Rencontre avec Ana Girardot : « Je ne fais pas ce métier pour qu’on accepte ma personnalité »
Après une intervention brillante et drôle aux César 2024, Ana Girardot casse son image évanescente avec un rôle de jeune fille rebelle qui s’oppose à sa mère dans Madame de Sévigné, actuellement au cinéma. À cette occasion, l’incontournable actrice française, attendue le 18 mars dans la série La Fièvre (sur Canal+) et le 29 mars dans le film Le Salaire de la peur (sur Netflix), s’est confiée à Numéro sur le female gaze, la sororité et le métier de comédienne.
propos recueillis par Violaine Schütz.
L’actrice française Ana Girardot, 35 ans, dégage, depuis ses débuts dans le cinéma, une image romantique et élégante et incarne une féminité poétique et sage, très évanescente. Mais la ravissante et mutine Parisienne, proche des maisons Celine, Dior, Chanel et Saint Laurent, avait laissé deviner avec ses apparitions délirantes dans les séries comiques La Flamme (2020) et Le Flambeau (2022), qu’elle était prête à jouer avec son image. En 2022, avec le film La Maison, elle réussissait une belle prise de risque en jouant une écrivaine qui se prostitue à Berlin pour nourrir un livre.
Ce mercredi 28 février 2024, on retrouve la talentueuse comédienne dans le film Madame de Sévigné d’Isabelle Brocard, aux côtés de Karin Viard. Elle y interprète avec brio Françoise de Grignan, la fille rebelle de l’épistolière Madame de Sévigné considérée au XVIIe comme la plus belle femme de France et cible des avances de Louis XIV. On verra ensuite l’actrice dans deux projets d’envergure : La série La Fièvre (le 18 mars sur Canal+) et le remake du film des années 50 Le Salaire de la peur (le 29 mars sur Netflix). Autant de raisons de rencontre la passionnante star française.

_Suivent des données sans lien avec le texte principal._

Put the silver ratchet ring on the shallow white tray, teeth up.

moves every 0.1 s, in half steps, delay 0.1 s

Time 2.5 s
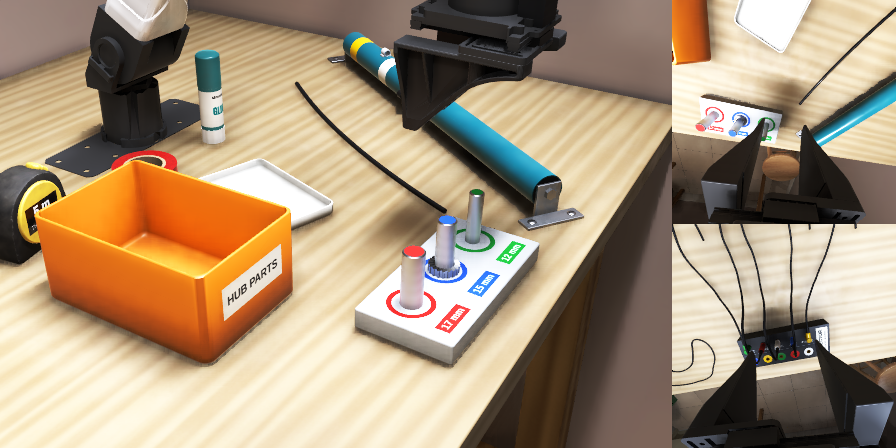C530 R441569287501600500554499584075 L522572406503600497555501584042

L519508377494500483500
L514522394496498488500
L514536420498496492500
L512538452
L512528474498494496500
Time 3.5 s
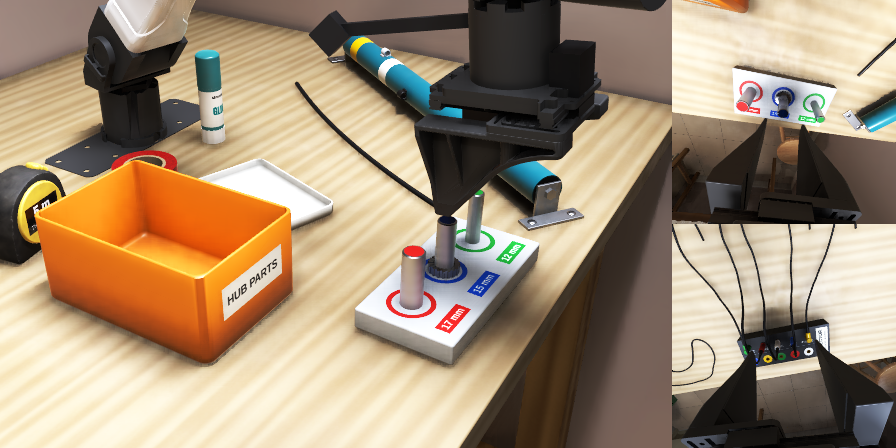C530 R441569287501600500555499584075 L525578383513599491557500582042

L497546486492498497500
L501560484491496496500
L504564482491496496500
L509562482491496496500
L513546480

L’interview d’Ana Girardot, à l’affiche du film Madame de Sévigné et bientôt de la série La Fièvre
Numéro : L’histoire du film Madame de Sévigné se passe au XVIIe siècle mais on peut faire des ponts avec notre époque, notamment en ce qui concerne les contraintes qui pèsent sur les femmes (qui ont des conséquences sur la relation mère-fille)…

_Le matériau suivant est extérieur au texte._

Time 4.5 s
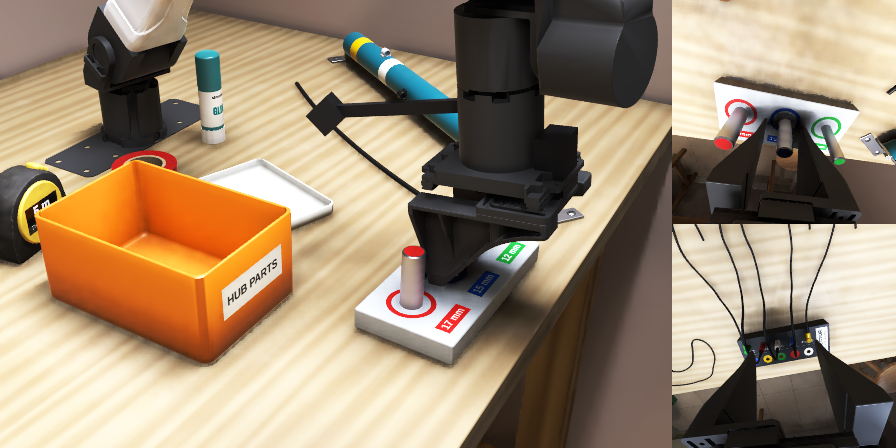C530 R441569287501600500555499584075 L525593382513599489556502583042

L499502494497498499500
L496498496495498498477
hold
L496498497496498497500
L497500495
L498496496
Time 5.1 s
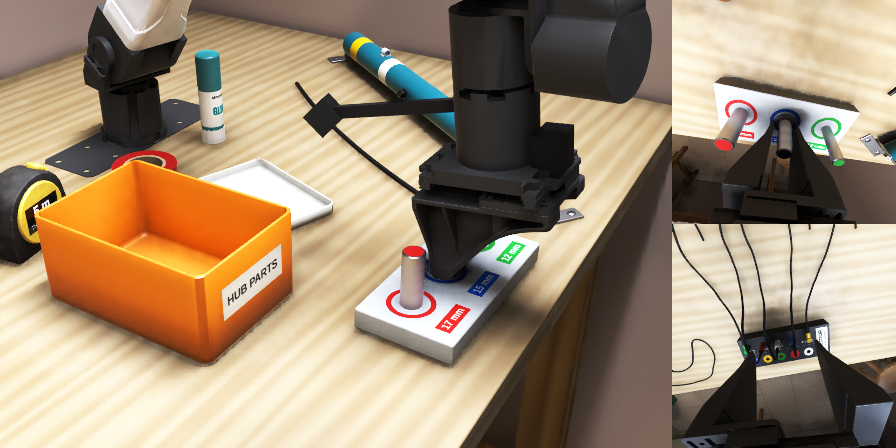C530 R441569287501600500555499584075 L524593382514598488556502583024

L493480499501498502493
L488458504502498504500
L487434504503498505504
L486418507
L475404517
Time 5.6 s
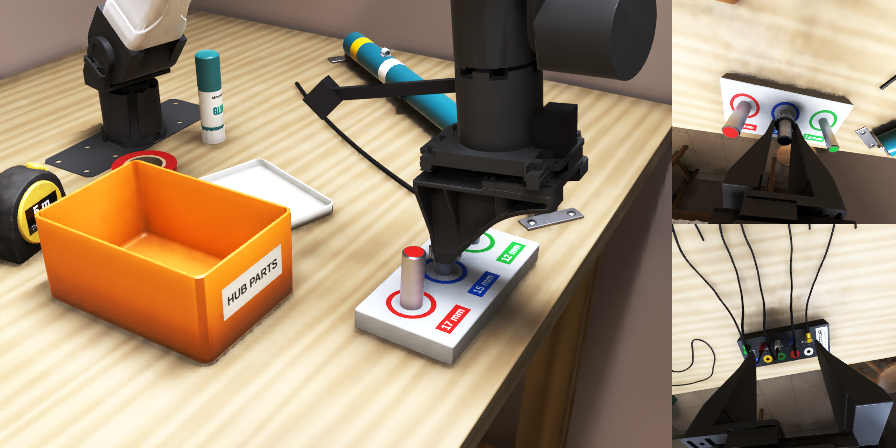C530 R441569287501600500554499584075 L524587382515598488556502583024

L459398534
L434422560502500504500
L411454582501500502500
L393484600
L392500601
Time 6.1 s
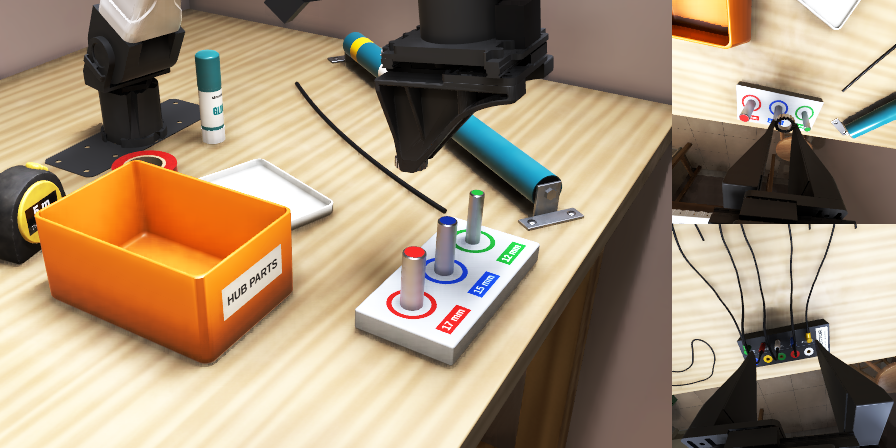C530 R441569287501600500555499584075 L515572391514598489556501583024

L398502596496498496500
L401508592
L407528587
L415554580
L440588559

Ana Girardot : Madame de Sévigné a acquis son indépendance car elle a été veuve très jeune, qu’elle a le sens de la répartie dans les salons et qu’elle fréquente des femmes qui possèdent aussi une sorte de liberté de pensée et de parole, comme la romancière Madame de La Lafayette. Et elle voudrait que cet apprentissage puisse servir à sa fille qui est son grand projet. Quand elle l’emmène à la cour, elle voudrait que sa fille puisse devenir une des survivantes de la reine. Or, de par sa beauté juvénile, le roi Louis XIV est séduit par sa fille et parce que les femmes ne sont que des objets que l’on consomme, se jette sur elle. Et au moment où la mère voudrait arrêter ce geste pour protéger sa fille, la rumeur est déjà propagée. L’image de sa fille est salie car tout le monde pense qu’il s’est passé quelque chose entre Françoise et le roi. Donc de toute façon, l’image de sa fille est salie. Et pour sauver l’image de sa fille, Madame de Sévigné la marie à cet homme qui est déjà deux fois veuf, le comte de Grignan, qui n’est pas forcément le gendre idéal. Cela va pouvoir lui permettre de sauver la face. Il faut imaginer ce que cela représente d’avoir Jean de La Fontaine qui écrit une fable pour se moquer de la vertu de Françoise. C’est une humiliation publique qui pourrait être comparée à ce qui se passe aujourd’hui sur les réseaux sociaux.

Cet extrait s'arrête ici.